= USA Biolympiad =

The USA Biolympiad (USABO), formerly called the USA Biology Olympiad before January 1, 2020, is a national competition sponsored by the Center for Excellence in Education to select the competitors for the International Biology Olympiad. Each year, twenty National Finalists gather at a nationally recognized institution for a two-week training camp. From the program's inception through 2009, the camp was held at George Mason University; from 2010 through 2015, the camp was held at Purdue University. It was then hosted at Marymount University for 2016 and 2017. The University of California, San Diego then hosted the competition for 2018 and 2019, after which Marymount University once again hosted it in for 2020, and from 2022 through 2024. Starting in 2025, Harvard University began hosting the camp. The camp was hosted virtually in 2021 due to the pandemic. At the end of the two weeks, four students are selected to represent the United States at the International Biology Olympiad.

== History ==
The USA Biolympiad was first started in 2002, with nearly 10,000 students competing annually. Ever since the CEE (Center for Excellence in Education) started to administer the USABO exam, all four members of the Team USA in the years 2004, 2007-2009, 2011-2013, 2015, and 2017 were awarded gold medals in the International Biology Olympiad, with the US National Team able to accrue the most medals and subsequently win the IBO in 2011, 2013, 2015, and 2017, partly due to the rigorous selection process students undergo to compete in the IBO for the US. The USABO exam was held online in 2020 and 2021 due to the COVID-19 pandemic.

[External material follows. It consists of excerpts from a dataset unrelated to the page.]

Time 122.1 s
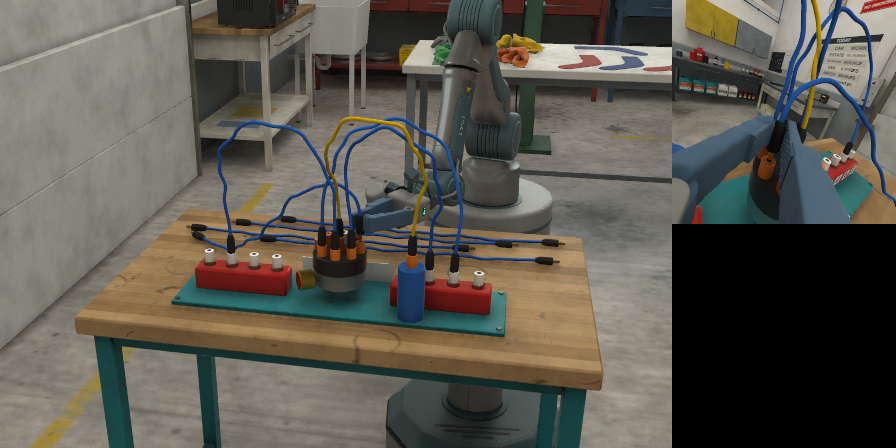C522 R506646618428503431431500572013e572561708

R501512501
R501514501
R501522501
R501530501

==Organization and examination structure==
USABO finalists are selected in two rounds of tests. The open exam is a 50-minute multiple-choice exam open to all high school students, who register through their school or an authorized USABO center. This exam is normally administered during the first week of February, though the exact test time may vary from year to year. During this round, there is no penalty for wrong answers, but students may only select one of the four or five choices for each question.

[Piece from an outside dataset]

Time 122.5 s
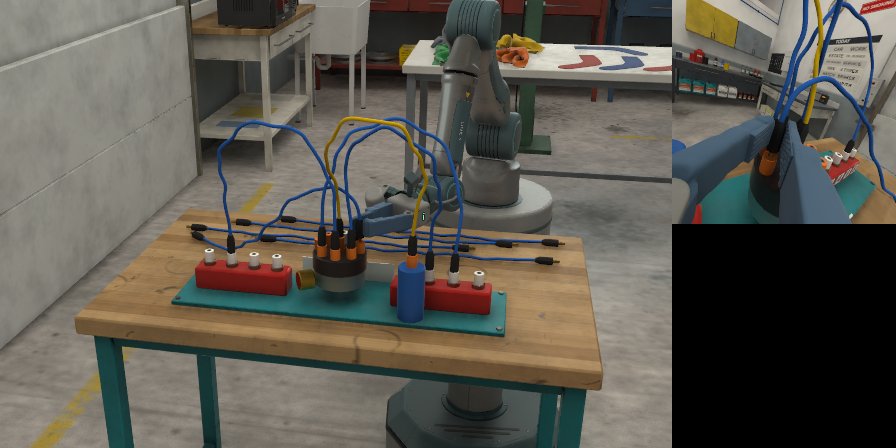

The top 10% of all participating students advance to the semi-final round, which is usually administered in March. This second exam consists of a 120-minute long test, subdivided into two multiple-choice sections and one free response section. Part A of the exam is primarily multiple choice questions with one answer. Part B has more complex, sequenced multiple select questions that may have several correct answers and may require calculations or extensive interpretation of graphs and multiple true/false choice questions, while Part C normally takes the form of short answers or an extended essay.

The final round of the USABO takes place as a national finals round, attended by the 20 top-scoring students on the Semifinal Exam. Students may take a 24-hour leave to return home for graduation purposes, as the CEE recognizes that the dates of the National Finals may conflict with high school graduation.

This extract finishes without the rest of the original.